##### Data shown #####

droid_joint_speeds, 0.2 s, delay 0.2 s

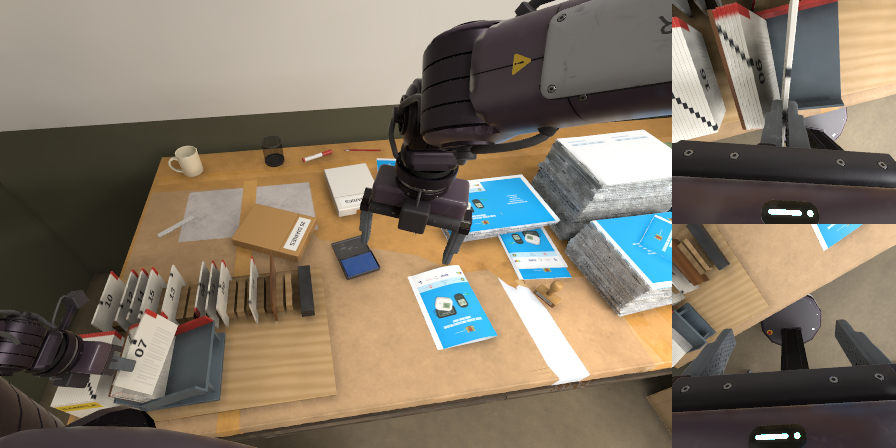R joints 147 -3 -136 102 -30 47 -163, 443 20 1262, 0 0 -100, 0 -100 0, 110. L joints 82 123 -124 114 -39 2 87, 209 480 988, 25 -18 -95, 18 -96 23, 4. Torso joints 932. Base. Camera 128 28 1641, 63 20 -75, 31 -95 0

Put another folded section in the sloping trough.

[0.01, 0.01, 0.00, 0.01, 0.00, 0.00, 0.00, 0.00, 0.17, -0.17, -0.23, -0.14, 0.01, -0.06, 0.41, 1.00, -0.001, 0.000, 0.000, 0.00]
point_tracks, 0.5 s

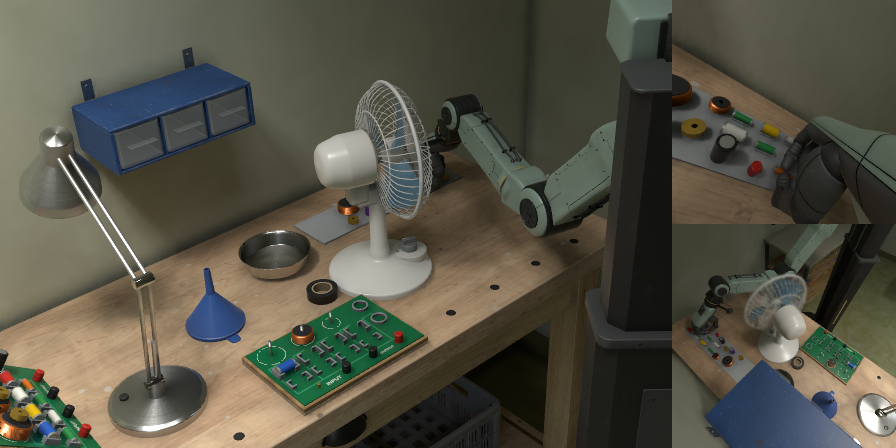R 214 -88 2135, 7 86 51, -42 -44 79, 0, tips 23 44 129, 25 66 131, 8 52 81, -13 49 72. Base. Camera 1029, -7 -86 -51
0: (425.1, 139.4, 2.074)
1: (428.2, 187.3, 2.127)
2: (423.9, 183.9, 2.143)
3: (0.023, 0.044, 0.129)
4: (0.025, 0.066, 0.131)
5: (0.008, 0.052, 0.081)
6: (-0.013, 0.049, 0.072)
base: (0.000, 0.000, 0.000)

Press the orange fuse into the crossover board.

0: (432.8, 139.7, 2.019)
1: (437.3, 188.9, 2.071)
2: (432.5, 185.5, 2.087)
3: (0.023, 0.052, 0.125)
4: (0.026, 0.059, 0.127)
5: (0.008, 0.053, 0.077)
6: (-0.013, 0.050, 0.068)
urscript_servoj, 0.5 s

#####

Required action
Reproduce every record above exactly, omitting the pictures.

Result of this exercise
droid_joint_speeds, 0.2 s, delay 0.2 s

R joints 147 -3 -136 102 -30 47 -163, 443 20 1262, 0 0 -100, 0 -100 0, 110. L joints 82 123 -124 114 -39 2 87, 209 480 988, 25 -18 -95, 18 -96 23, 4. Torso joints 932. Base. Camera 128 28 1641, 63 20 -75, 31 -95 0

Put another folded section in the sloping trough.

[0.01, 0.01, 0.00, 0.01, 0.00, 0.00, 0.00, 0.00, 0.17, -0.17, -0.23, -0.14, 0.01, -0.06, 0.41, 1.00, -0.001, 0.000, 0.000, 0.00]
point_tracks, 0.5 s

R 214 -88 2135, 7 86 51, -42 -44 79, 0, tips 23 44 129, 25 66 131, 8 52 81, -13 49 72. Base. Camera 1029, -7 -86 -51
0: (425.1, 139.4, 2.074)
1: (428.2, 187.3, 2.127)
2: (423.9, 183.9, 2.143)
3: (0.023, 0.044, 0.129)
4: (0.025, 0.066, 0.131)
5: (0.008, 0.052, 0.081)
6: (-0.013, 0.049, 0.072)
base: (0.000, 0.000, 0.000)

Press the orange fuse into the crossover board.

0: (432.8, 139.7, 2.019)
1: (437.3, 188.9, 2.071)
2: (432.5, 185.5, 2.087)
3: (0.023, 0.052, 0.125)
4: (0.026, 0.059, 0.127)
5: (0.008, 0.053, 0.077)
6: (-0.013, 0.050, 0.068)
urscript_servoj, 0.5 s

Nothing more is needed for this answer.